Tips

Adding vectors sequentially

You might want to add vectors one by one. There are two ways to achieve that.

The first option is simply calling rii.Rii.add_configure() everytime.

# Suppose X is a set of vectors (np.ndarray with the shape (N, D))
e = rii.Rii(fine_quantizer=codec)
for x in X:
    e.add_configure(vecs=x.reshape(1, -1))  # Don't forget reshaping (D, ) to (1, D)

This works perfectly. But this would take time if you would like to add many vectors by this way.

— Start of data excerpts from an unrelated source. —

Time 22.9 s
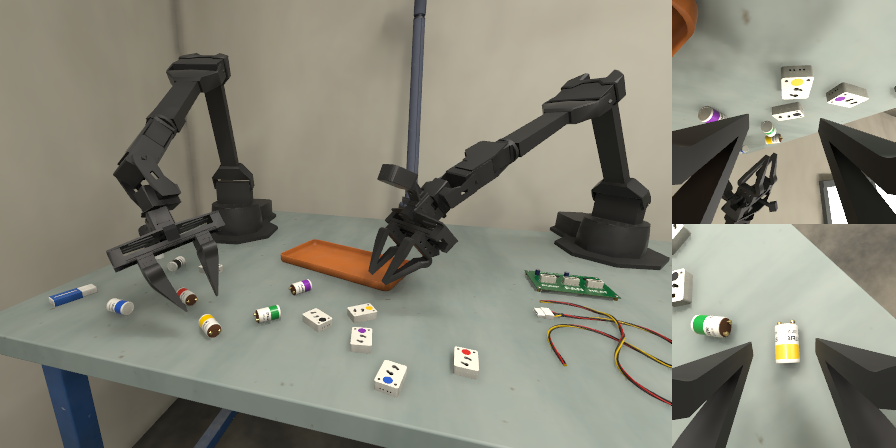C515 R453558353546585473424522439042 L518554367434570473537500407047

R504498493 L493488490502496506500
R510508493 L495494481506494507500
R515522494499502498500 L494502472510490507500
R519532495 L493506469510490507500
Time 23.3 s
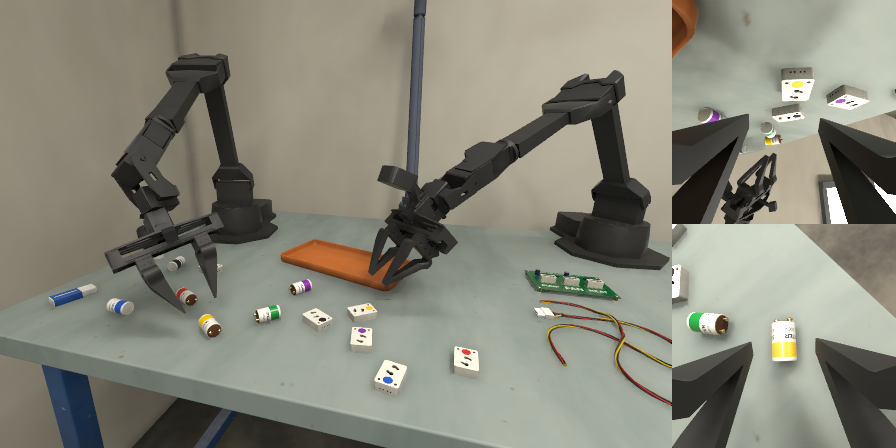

It is because the rii.Rii.reconfigure() function is called (inside rii.Rii.add_configure()) whenever a new vector x is added. The reconfiguration step creates postings list from scratch, that does not need to be run for every addition.

Alternatively, you can call rii.Rii.add() for each x without updating the posting lists, and run rii.Rii.reconfigure() finally.

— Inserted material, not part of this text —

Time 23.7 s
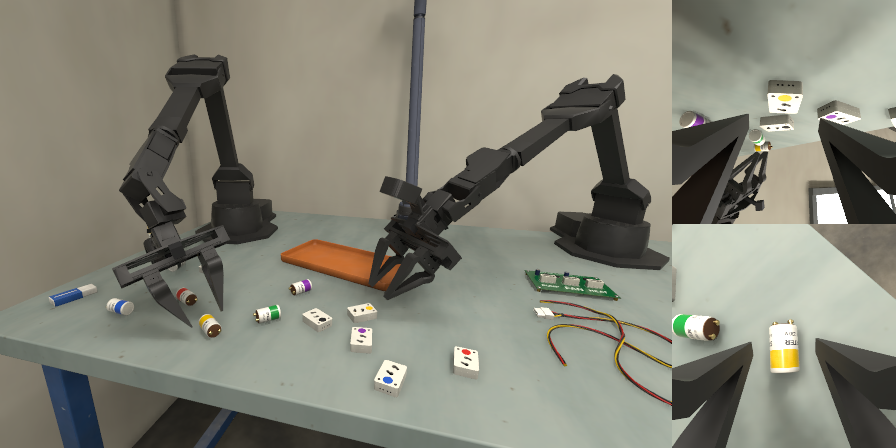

e = rii.Rii(fine_quantizer=codec)
for x in X:
    e.add(vecs=x.reshape(1, -1))  # Don't forget reshaping (D, ) to (1, D)
e.reconfigure()

This is much faster. The final results from both ways are identical. Please remember that you must call rii.Rii.reconfigure() in the final step to create posting lists.

Note that, if you receive your data in a batch way, that can be handled in the same manner:

# X1 is a set of vectors (batch). Xs is a set of batches.
# You might receive Xs as a generator/iterator
# because the whole Xs is too large to read on memory at once
Xs = [X1, X2, X3]

# Running "add_configure" everytime
e1 = rii.Rii(fine_quantizer=codec)
for X in Xs:
    e1.add_configure(vecs=X)

# Or, you can run "add" for each batch, and finally run "reconfigure"
e2 = rii.Rii(fine_quantizer=codec)
for X in Xs:
    e2.add(vecs=X)
e2.reconfigure()

Verbose flag

You can turn on/off the verbose flag via e.verbose = True or e.verbose = False. The default value is decided by the verbose flag of the codec.

Version

The version of the package can be checked via rii.__version__.